広がる自己投資ブーム
最近、「自己投資」が注目を集めています。この自己投資とは、スキルや知識、健康など、自分自身に対して行う様々な投資のことを指します。特に、2026年のアンケート調査では、自己投資を始めようとする理由について収入や将来への不安が大きな要因であることが示されています。
調査の概要
株式会社フォーイットのアフィリエイトプラットフォーム「afb」は、全国の500人に対して「今なぜ自己投資を始めたいか」というテーマでアンケートを実施しました。調査対象は10代から60代の男女で、令和6年3月2日にネットリサーチで行われました。中でも注目すべきは、収入や仕事に関する不安が非常に多くの人々の意識に根付いていることです。
主要な理由とその割合
調査結果の中で、最も多い回答は「将来の金銭的な不安を解消したい」というものであり、なんと40.1%の人々がこれを挙げました。次いで「新生活で環境が変わり、心機一転したかったから」が30.5%、そして「今の仕事に危機感を感じているから」が23.9%という結果が出ています。
この結果は、物価上昇や老後の不安、さらには新NISAの普及によって「貯蓄だけでは不十分」と感じている多くの人々の声を反映していると言えるでしょう。
世代別の動機の違い
年代別に見てみると、若年層は新しい環境に刺激を受けて自己投資を始める一方で、中年層は将来への不安が強いことが明らかになりました。特に30代や40代では、50%以上が「将来の金銭的不安を解消したい」と応答しています。これは、物価上昇や職業的な不安がさらに強まっていることを示しています。
10代は「新生活で環境が変わり、心機一転したかった」というモチベーションが高く、進学や就職などの春特有の変化が大きなきっかけとなっているようです。逆に、20代では「SNSや周囲の影響を受けて」という回答が目立ち、周囲との比較やトレンドへの感受性が影響を及ぼしています。
職業別の投資意識
職業による自己投資の理由も興味深いです。会社員や公務員では「将来の金銭的不安を解消したい」が43%、さらに「今の仕事に危機感を感じているから」も34.2%という結果が示されました。安定した職業に就いていても、AI化や副業の普及によって生じる変化への危機感が強いのです。

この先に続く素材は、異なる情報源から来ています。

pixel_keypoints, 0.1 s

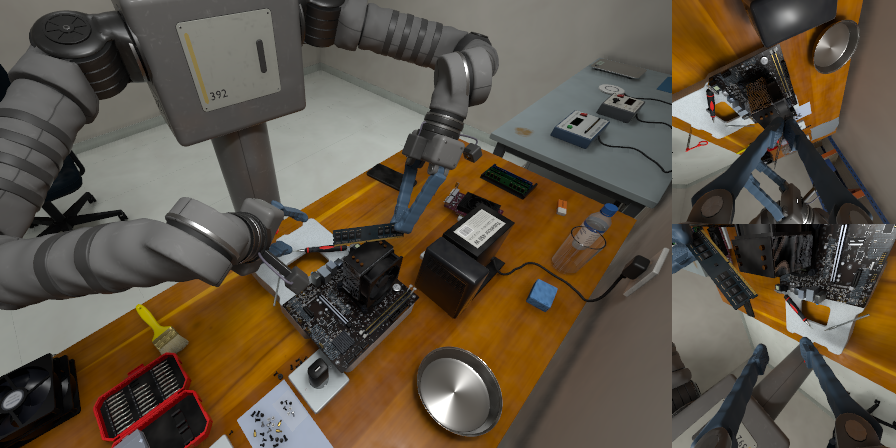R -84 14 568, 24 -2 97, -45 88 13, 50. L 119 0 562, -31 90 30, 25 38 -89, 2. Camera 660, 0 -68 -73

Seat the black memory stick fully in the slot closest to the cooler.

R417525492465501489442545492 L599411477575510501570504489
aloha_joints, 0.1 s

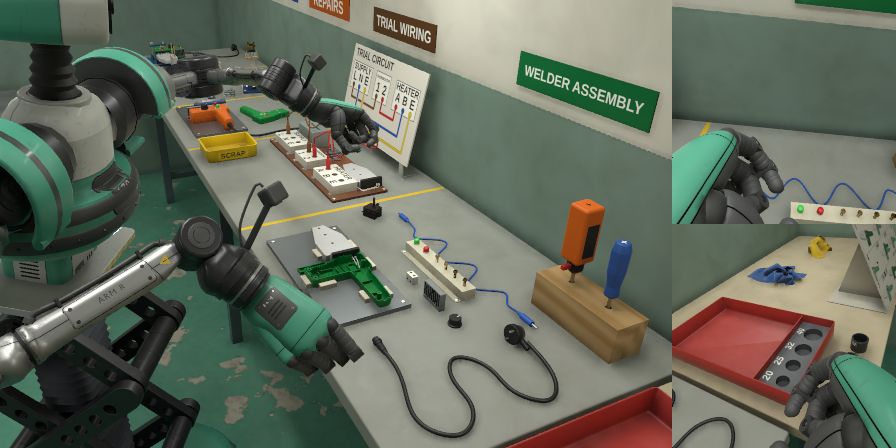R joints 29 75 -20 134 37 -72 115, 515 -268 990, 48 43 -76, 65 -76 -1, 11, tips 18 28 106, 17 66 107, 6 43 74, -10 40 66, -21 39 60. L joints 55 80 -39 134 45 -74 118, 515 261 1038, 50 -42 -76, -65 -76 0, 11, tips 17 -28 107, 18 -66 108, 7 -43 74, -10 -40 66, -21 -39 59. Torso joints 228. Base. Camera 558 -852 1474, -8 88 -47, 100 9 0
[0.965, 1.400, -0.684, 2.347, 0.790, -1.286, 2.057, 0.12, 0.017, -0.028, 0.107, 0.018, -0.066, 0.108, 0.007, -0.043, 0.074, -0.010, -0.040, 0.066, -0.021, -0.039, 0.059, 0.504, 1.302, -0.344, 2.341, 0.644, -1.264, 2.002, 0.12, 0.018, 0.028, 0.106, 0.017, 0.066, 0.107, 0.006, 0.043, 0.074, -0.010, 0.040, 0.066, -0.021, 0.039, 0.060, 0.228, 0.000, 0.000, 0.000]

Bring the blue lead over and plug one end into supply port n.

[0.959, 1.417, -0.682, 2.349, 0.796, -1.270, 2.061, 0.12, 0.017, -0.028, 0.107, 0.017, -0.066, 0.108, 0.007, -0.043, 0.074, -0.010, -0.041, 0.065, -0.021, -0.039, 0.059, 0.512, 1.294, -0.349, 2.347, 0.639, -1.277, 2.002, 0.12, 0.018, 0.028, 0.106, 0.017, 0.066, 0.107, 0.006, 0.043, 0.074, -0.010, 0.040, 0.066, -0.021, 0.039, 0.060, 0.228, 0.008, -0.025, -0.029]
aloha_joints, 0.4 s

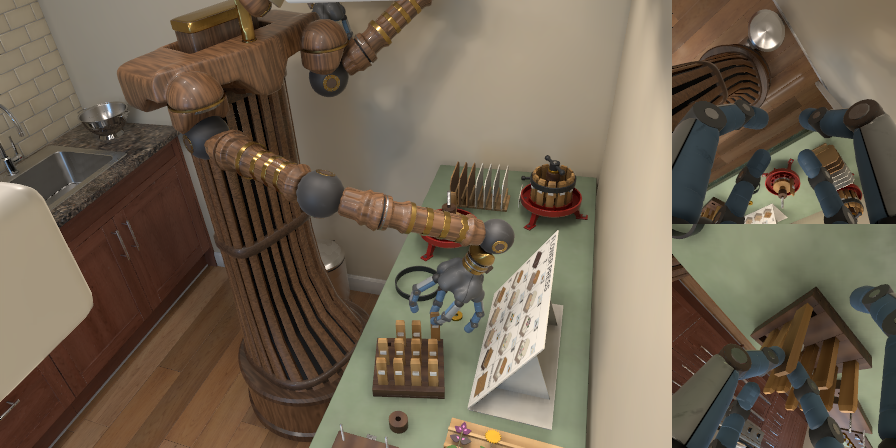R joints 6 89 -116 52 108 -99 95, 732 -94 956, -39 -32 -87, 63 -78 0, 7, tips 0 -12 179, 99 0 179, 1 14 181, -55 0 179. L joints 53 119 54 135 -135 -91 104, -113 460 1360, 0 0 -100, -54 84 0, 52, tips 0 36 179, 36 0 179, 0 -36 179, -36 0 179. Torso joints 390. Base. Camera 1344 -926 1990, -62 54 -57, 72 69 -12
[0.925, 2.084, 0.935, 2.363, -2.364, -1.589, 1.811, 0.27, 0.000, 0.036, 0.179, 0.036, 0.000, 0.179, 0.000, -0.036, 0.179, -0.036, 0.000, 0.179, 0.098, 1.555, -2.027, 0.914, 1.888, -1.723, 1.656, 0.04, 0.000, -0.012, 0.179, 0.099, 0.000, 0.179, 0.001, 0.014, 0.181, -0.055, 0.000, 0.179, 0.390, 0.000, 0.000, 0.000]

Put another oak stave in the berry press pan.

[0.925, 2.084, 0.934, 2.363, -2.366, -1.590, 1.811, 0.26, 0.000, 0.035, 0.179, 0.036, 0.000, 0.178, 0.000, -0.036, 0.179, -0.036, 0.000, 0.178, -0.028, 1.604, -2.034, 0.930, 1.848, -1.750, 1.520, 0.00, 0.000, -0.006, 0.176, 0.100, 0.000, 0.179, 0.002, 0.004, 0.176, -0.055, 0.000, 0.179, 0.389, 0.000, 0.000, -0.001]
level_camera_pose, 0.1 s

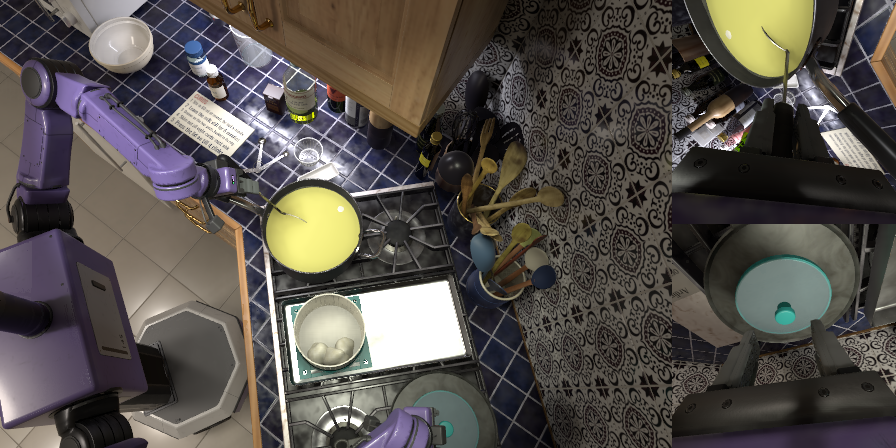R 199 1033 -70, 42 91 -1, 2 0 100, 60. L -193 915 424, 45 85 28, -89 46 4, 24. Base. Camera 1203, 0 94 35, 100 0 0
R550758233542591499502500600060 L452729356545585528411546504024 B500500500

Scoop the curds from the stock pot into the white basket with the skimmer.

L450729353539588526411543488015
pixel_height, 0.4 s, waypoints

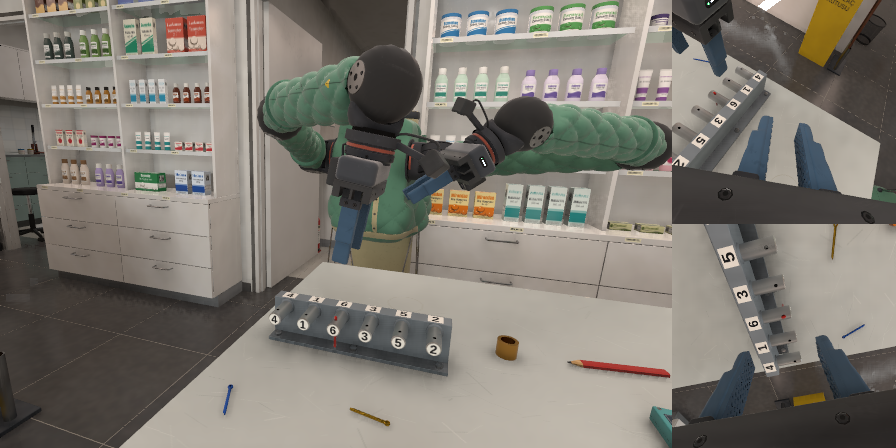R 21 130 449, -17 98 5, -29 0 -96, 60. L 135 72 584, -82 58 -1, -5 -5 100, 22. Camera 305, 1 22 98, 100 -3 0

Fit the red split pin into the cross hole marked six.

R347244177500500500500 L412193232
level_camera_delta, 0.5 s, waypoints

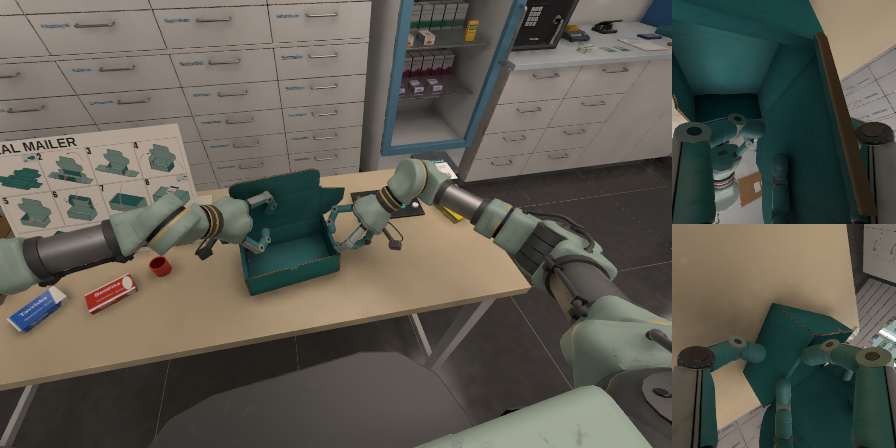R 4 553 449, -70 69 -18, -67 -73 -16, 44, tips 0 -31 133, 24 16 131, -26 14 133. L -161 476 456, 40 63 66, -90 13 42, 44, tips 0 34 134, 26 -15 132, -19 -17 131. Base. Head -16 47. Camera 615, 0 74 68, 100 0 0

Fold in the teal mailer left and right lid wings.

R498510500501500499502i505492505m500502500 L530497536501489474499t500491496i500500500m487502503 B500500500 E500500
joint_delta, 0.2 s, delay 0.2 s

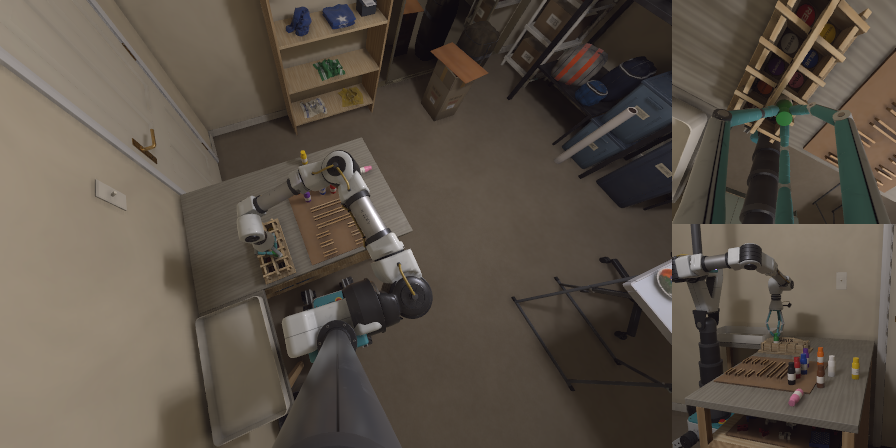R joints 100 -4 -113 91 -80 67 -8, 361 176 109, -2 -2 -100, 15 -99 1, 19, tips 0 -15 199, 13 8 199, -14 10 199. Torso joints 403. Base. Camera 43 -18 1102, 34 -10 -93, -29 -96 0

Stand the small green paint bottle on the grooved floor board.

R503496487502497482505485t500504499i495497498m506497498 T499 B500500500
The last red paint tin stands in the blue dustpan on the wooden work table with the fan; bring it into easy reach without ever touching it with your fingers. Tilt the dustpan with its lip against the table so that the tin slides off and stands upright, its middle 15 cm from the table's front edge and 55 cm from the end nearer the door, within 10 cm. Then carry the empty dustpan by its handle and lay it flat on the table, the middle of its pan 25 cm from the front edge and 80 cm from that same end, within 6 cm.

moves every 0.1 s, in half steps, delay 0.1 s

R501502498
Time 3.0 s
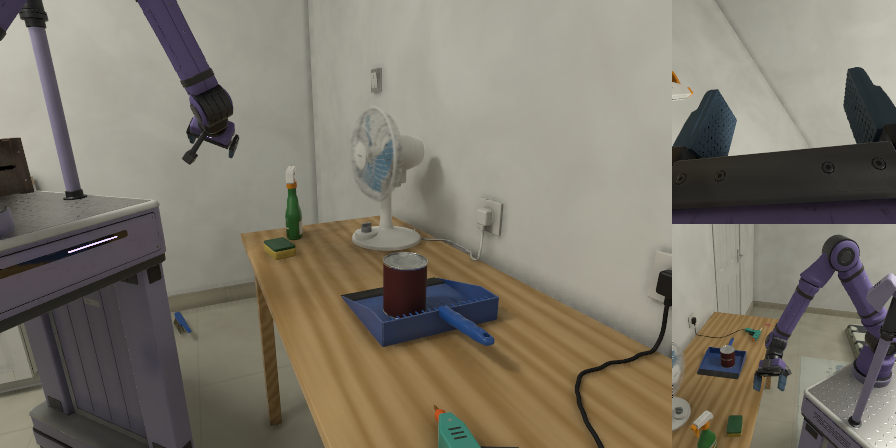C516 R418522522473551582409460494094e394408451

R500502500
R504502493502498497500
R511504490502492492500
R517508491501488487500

一方で、自営業や経営者は「新生活で環境が変わり、心機一転したかった」という意識が高いようです。これに対し、専業主婦・主夫は「将来の金銭的な不安を解消したい」が76.5%と突出し、状況や生活環境が自己投資の動機に強く影響していることが伺えます。
年収別の視点
さらに、世帯年収別に見ると、自己投資の理由に特に大きな違いが見られます。すべての年収層で「将来の金銭的不安を解消したい」が最も高い割合で、その中でも500万円未満は41.1%に達します。高所得層でも38.9%の人が同様に感じており、収入が多い人でも不安を持っていることがわかります。
このように、低・中所得層では生活の不安が自己投資の主な動機となり、高所得層では自己実現が背景にあることが示されています。
最後に
自己投資は単にスキルを向上させるだけでなく、ライフスタイルや職業選択、さらには経済状況まで、様々な要因によって影響を受けることが分かります。今後も多くの人々が自己投資を通じて新たな価値を見出していくことでしょう。